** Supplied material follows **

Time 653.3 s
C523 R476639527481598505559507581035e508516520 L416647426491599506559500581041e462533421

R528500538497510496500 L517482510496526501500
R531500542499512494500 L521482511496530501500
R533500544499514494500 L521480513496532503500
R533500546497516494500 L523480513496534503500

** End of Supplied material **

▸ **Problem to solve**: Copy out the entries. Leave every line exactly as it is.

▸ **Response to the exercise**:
Time 653.3 s
C523 R476639527481598505559507581035e508516520 L416647426491599506559500581041e462533421

R528500538497510496500 L517482510496526501500
R531500542499512494500 L521482511496530501500
R533500544499514494500 L521480513496532503500
R533500546497516494500 L523480513496534503500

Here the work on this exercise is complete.